Madagaskar: Niederländische Seefahrer nutzten Felspostsystem
Im 16. Jahrhundert beherrschten portugiesische Handelsschiffe die Seeroute nach Südostasien und somit auch den Gewürzhandel in die Niederlande. Doch diese Dominanz machten ihnen holländische Seefahrer mit Beginn des 17. Jahrhunderts streitig. Ein entscheidender Faktor dürfte hierbei der Informationsaustausch der Schiffsbesatzungen gewesen sein: Australische Archäologen haben jüngst in einer Bucht im Nordosten Madagaskars über 40 Felsinschriften von mindestens elf verschiedenen Schiffen aus der Anfangszeit der niederländischen Seefahrt im Indischen Ozean dokumentiert.
Meeresarchäologin Wendy van Duivenvoorde und ihr Kollege Mark Polzer von der Flinders University sowie die Felskunstspezialistin Jane Fyfe von der University of Western Australia beschreiben die über 40 in Fels gehauenen Botschaften als "frühes Postsystem": Seeleute meißelten ihre Nachrichten direkt in die Felsen an der Bucht von Antongil oder hinterließen dort in schützende Materialien eingewickelte Briefe. Wenn das nächste Schiff dort ankam, sollte dessen Besatzung auf die Felsnachrichten aufmerksam werden und die Briefe mitnehmen.
"Als niederländische Seefahrer Ende des 16. Jahrhunderts erstmals in Richtung "Batavia" – dem heutigen Jakarta – segelten, hatten sie keine Möglichkeit, über andere Schiffe mit ihren Heimat- oder Zielhäfen zu kommunizieren", erklärt van Duivenvoorde. Niederländische Seefahrer fuhren die Bucht von Antongil auf Madagaskar daher nicht nur zur Auffüllung der Frischwasservorräte an, mittels "Felspost" unterrichteten sie andere niederländische Besatzungen über Fahrtverlauf und Ankunftszeiten. Auch Selbstzeugnisse, meist Name und Datum, entdeckten die Forscher an den Felsen. Der älteste Beleg stammt aus dem Jahr 1601 – ein Jahr vor der Gründung der niederländischen Ostindien-Kompanie. Das Postsystem wurde gemäß der Datierung der Nachrichten mindestens weitere 56 Jahre genutzt.
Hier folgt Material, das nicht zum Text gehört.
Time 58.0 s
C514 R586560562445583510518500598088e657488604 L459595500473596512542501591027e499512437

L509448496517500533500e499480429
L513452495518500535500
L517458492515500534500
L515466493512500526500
Ein Eintrag belegt beispielsweise, dass das Schiff "Middelburg" am 10. April 1625 ohne Masten in die Bucht einlief sowie die Namen des Kaufmanns und der Schipper. Die Forscher fanden heraus, dass die Crew rund sieben Monate zur Reparatur auf Madagaskar ankerte – und doch nie in den Niederlanden ankam: Die "Middelburg" sank in einer Auseinandersetzung mit zwei portugiesischen Karacken nahe der Atlantikinsel St. Helena.
Bereits in den 1920er Jahren wurden einige der Inschriften auf Madagaskar entdeckt und später sogar in Reiseführern vermerkt. Eine umfassende wissenschaftliche Untersuchung, bei der die Texte fotografiert, transkribiert, übersetzt und interpretiert werden, findet allerdings erst jetzt statt. "Die Felsnachrichten sind Regen, Wirbelstürmen und Pflanzenwachstum ausgesetzt. Auch wenn einige noch gut erhalten sind, ist ein Großteil mit der Zeit unlesbar geworden", so van Duivenvoorde. Ähnliche Felsnachrichtensysteme befinden sich am Kap der Guten Hoffnung und auf St. Helena.